Perciò quel “sì” mi sembrava un po’ azzardato. Comunque non potevo concedermi dubbi o ripensamenti anche perché, da poco e quasi per caso, ero stato eletto Segretario provinciale della FGCI, l’organizzazione giovanile del partito. Il dado ormai era tratto. Non mi restava altro che pensare a come organizzarsi per superare la prova. La mia ancora di salvezza fu Sergio Lucchina. Un compagno con qualche anno più di me, ma di consolidata esperienza. Lui la “militanza” l’aveva cominciata poco più che bambino quando, a soli dodici anni, finita la scuola elementare, aveva iniziato a provare sulla propria pelle il duro lavoro di apprendista operaio in una piccola fabbrica di scarpe. Qui, grazie ai compagni di lavoro, più esperti apprendeva i primi rudimenti dell’impegno sindacale e politico. Dopo undici anni di fabbrica entra a far parte, con Annamaria Ossola e Ierina Dabalà, dell’apparato tecnico del partito. Per me, giovane e principiante, la troika divenne ben presto una fonte inesauribile di informazioni. A loro dei fatti e fatterelli che si consumavano nel bunker di viale Monterosa non sfuggiva mai nulla. Sergio accettò volentieri la richiesta del Segretario di farmi da guida nella mia prima prova elettorale. Lui conosceva bene l’organizzazione del partito e il territorio. Poter contare su di lui totalmente e scoprire la generosità e la dedizione con cui svolgeva il suo compito mi aiutò moltissimo e ben presto il rapporto politico si tramutò in una amicizia sincera che dura tuttora.

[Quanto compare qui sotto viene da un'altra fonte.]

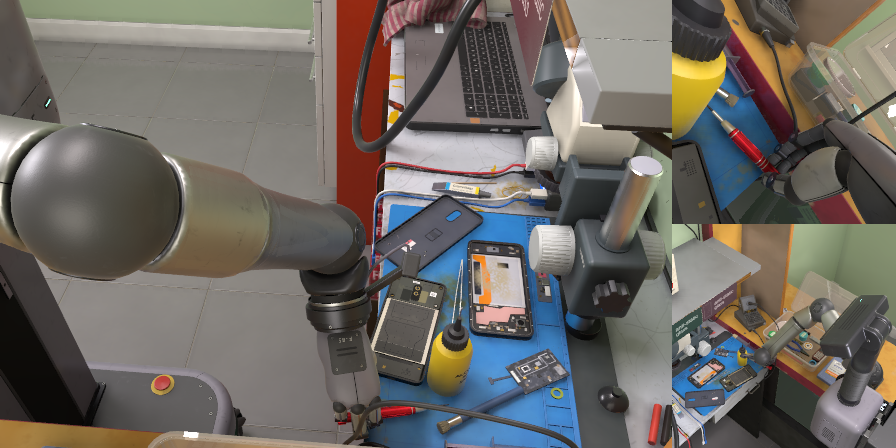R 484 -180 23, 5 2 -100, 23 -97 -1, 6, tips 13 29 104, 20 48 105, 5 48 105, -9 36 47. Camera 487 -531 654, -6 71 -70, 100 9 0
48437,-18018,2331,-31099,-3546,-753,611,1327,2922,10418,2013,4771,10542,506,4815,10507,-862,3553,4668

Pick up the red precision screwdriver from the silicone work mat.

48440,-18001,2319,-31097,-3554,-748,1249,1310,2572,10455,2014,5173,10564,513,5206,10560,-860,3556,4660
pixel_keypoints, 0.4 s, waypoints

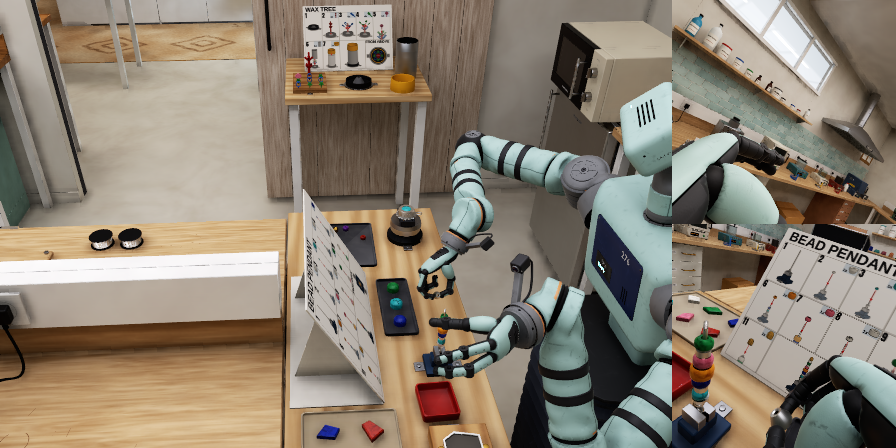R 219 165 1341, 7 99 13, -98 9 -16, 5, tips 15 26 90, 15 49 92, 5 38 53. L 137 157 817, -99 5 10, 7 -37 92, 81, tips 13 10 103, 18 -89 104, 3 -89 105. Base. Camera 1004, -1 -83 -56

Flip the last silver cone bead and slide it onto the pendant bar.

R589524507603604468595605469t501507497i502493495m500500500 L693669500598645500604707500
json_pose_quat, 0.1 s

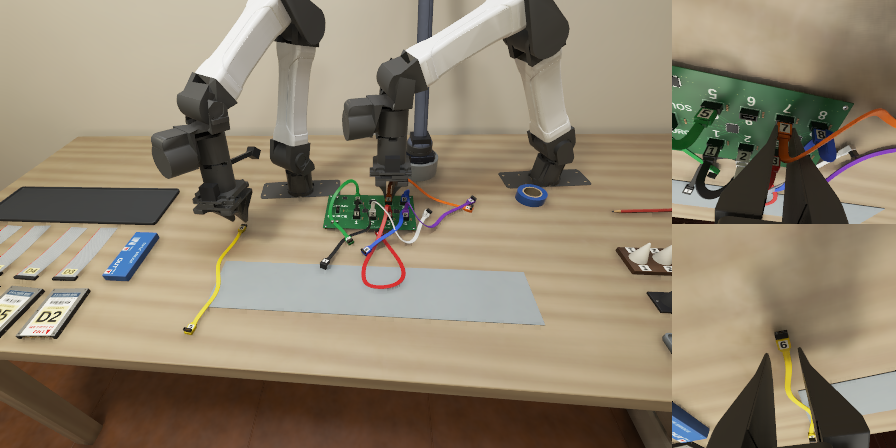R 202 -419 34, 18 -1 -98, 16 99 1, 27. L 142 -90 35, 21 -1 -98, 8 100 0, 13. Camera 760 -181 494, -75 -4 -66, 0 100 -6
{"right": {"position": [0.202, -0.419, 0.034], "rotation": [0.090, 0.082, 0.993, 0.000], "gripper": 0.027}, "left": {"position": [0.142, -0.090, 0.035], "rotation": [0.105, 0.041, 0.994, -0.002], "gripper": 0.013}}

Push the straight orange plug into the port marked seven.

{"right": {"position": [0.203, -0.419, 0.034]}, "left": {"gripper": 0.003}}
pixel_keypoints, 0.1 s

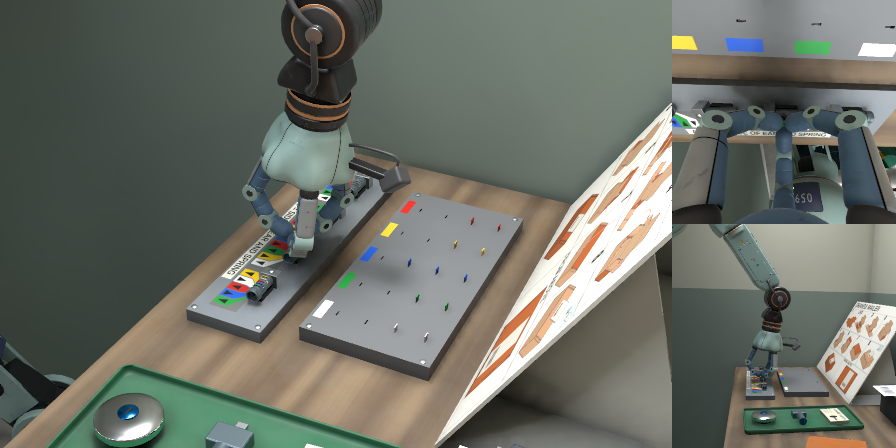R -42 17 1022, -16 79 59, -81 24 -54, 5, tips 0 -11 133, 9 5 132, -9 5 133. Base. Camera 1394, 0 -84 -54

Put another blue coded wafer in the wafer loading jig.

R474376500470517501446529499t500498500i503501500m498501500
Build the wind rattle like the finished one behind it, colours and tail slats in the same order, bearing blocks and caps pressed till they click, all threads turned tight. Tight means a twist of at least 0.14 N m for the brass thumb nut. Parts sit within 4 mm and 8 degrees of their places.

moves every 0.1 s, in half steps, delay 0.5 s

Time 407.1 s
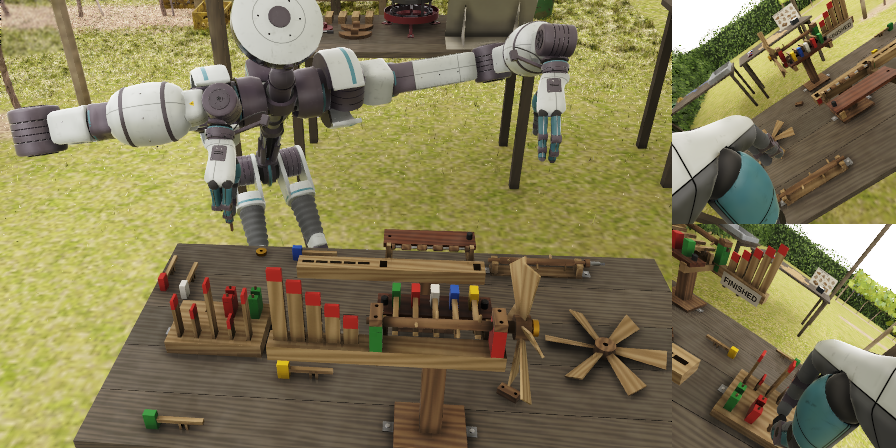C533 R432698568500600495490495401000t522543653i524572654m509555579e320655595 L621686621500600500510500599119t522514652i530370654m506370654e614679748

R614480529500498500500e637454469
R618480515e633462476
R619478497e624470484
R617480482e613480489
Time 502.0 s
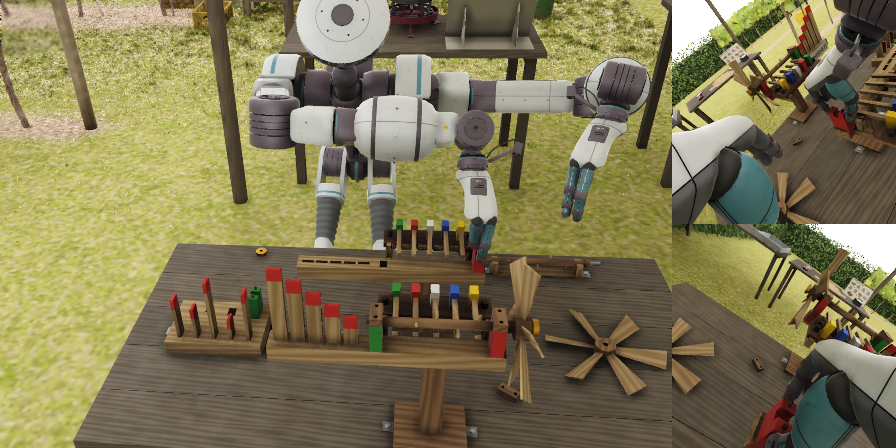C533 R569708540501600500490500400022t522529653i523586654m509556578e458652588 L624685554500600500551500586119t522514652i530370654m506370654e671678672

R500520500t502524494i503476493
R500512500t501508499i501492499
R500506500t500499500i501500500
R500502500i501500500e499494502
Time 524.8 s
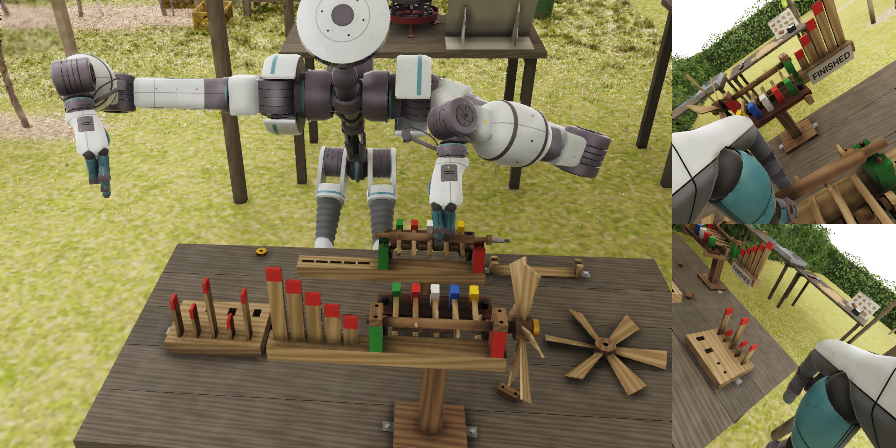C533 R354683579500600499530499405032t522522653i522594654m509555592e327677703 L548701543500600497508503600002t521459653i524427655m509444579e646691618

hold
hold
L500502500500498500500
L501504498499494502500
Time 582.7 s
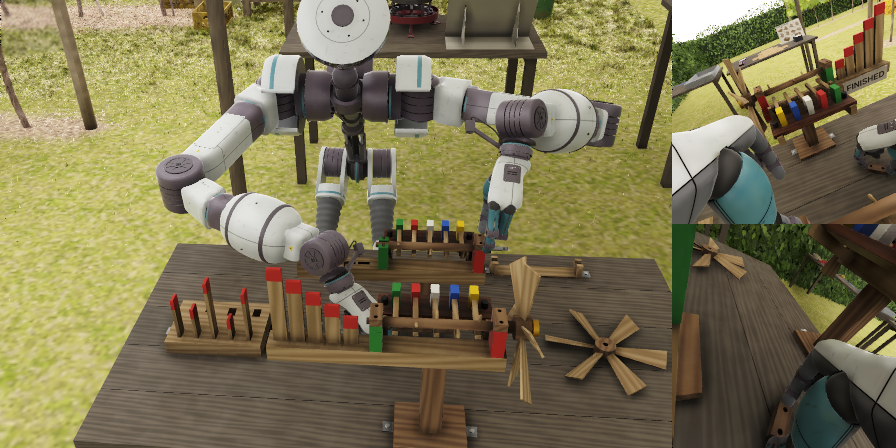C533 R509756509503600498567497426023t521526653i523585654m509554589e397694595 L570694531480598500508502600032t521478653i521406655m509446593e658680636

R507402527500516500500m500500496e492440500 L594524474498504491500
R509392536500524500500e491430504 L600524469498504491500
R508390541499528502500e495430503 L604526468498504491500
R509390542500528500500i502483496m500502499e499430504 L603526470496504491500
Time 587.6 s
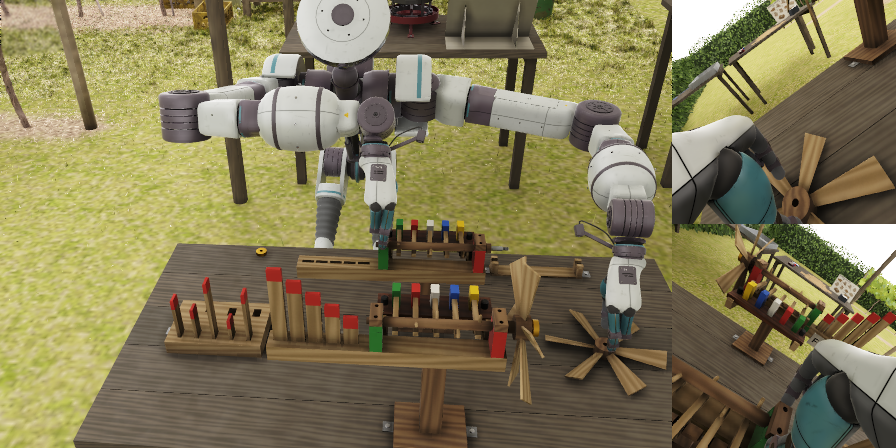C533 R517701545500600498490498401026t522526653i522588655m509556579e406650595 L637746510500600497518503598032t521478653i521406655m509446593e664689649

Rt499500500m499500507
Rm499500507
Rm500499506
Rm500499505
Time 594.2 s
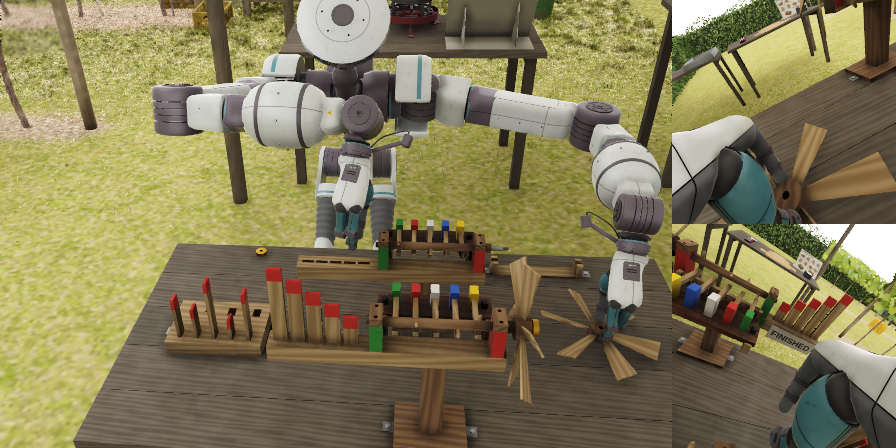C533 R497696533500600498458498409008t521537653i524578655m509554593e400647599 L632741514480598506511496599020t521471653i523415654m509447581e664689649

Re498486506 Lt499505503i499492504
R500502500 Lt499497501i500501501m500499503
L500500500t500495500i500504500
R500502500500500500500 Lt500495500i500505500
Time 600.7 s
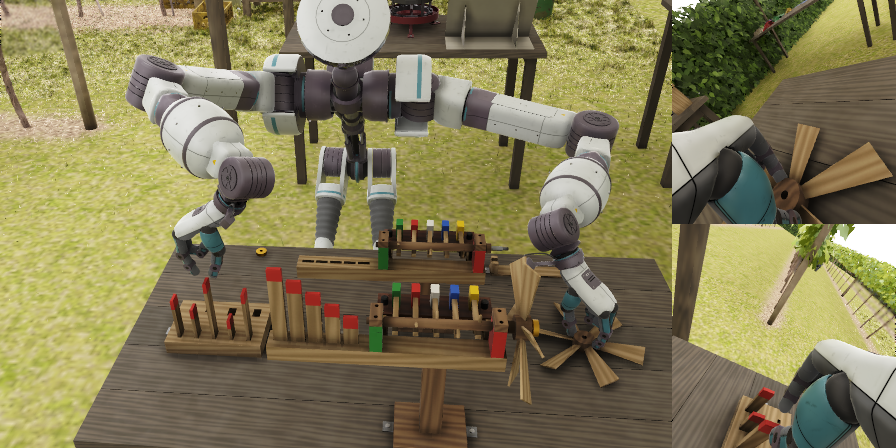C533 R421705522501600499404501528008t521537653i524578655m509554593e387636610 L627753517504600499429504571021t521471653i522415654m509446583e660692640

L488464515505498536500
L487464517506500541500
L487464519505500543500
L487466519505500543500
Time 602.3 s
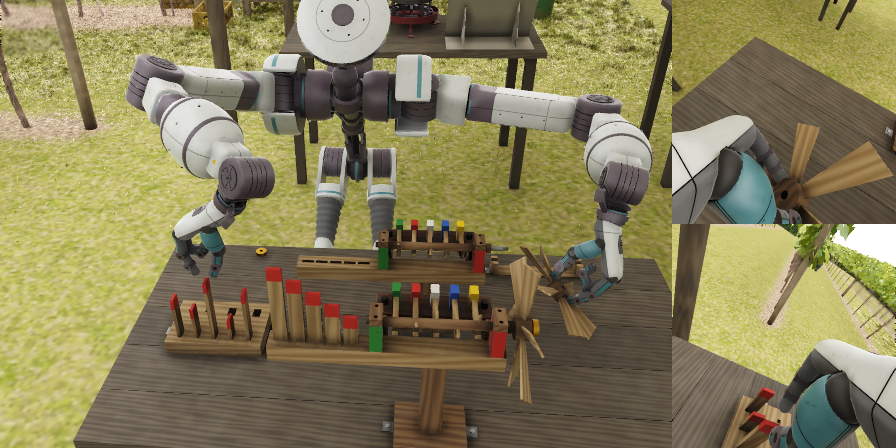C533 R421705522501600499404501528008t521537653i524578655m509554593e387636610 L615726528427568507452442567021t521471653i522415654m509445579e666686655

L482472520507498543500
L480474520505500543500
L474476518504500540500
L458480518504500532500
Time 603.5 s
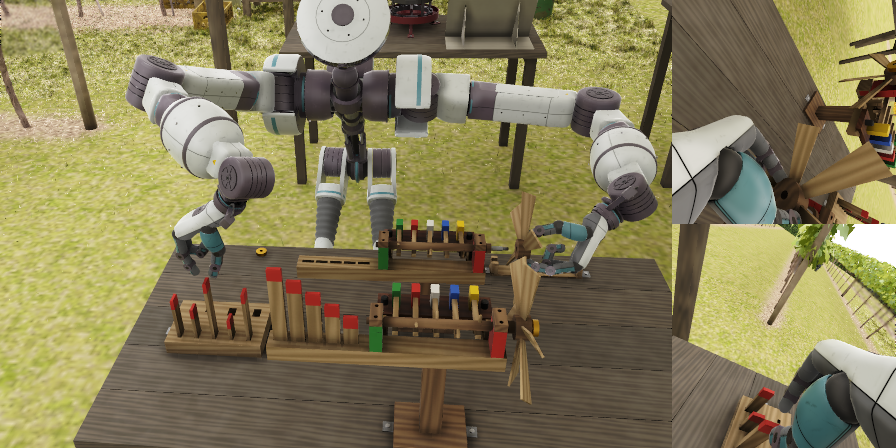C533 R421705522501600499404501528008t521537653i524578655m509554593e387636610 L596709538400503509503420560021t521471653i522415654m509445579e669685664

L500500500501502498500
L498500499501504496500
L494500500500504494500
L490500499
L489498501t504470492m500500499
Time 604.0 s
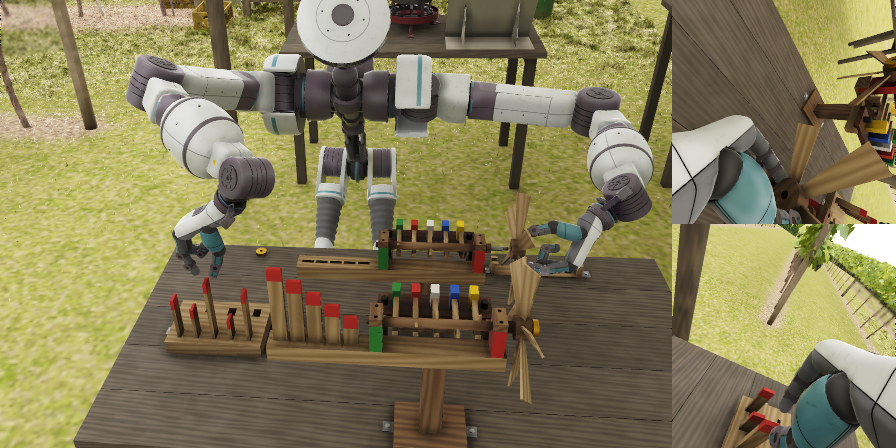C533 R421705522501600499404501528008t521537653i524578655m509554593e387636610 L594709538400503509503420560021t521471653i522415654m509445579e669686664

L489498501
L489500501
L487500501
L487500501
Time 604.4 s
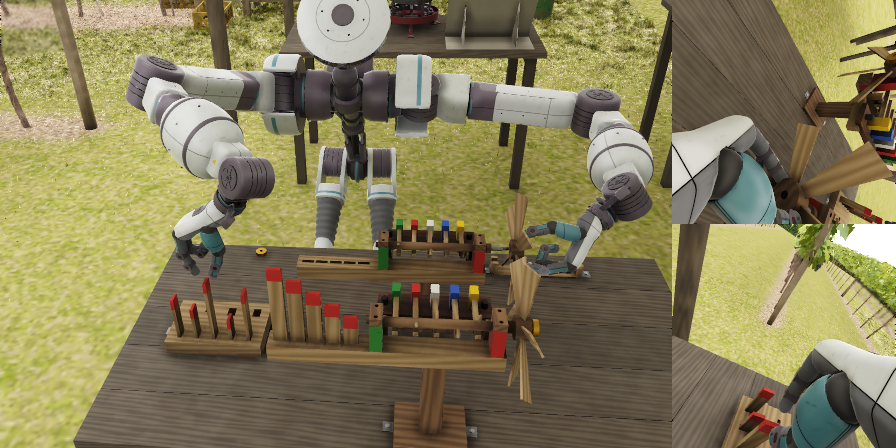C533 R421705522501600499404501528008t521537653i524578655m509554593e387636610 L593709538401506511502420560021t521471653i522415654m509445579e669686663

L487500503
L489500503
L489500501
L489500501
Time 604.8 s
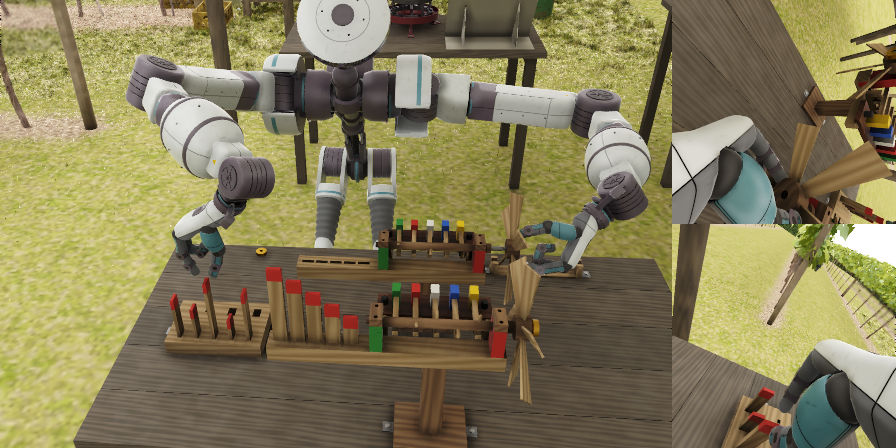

Con la sua “500 giardinetta blu’”, confidenzialmente detta “la macchina del partito”, mezzo sempre utilizzabile e adattabile alla bisogna, avremmo fatto il miracolo. In un battibaleno riusciva a trasformarla in una attrezzatissima macchina di propaganda. Trombe, microfono, manifesti, colla, volantini e quant’altro necessario veniva caricato nello spazioso vano posteriore dell’auto apribile da dietro. Il nostro tour elettorale si sarebbe svolto nel “ponte” di fine maggio, una settimana prima del voto. Con inizio giovedì 28, festa del Corpus Domini, e chiusura domenica 31 maggio.

Finalmente arriva il gran giorno. Pronti. C’è tutto? Sì, però prima diamo un’occhiata alla mappa così vedi dove ti porto. Da Varese prendiamo per la Valganna fino a Ghirla, poi giriamo per Cunardo e scendiamo per arrivare a Grantola. Qui almeno c’è una sezione di partito. È la nostra base operativa per raggiungere le altre mete: Brissago, Mesenzana, Ferrera, Cassano Valcuvia, Rancio, Masciago e Bedero Valcuvia. Bene, allora andiamo! la Valcuvia ci attende. Forse.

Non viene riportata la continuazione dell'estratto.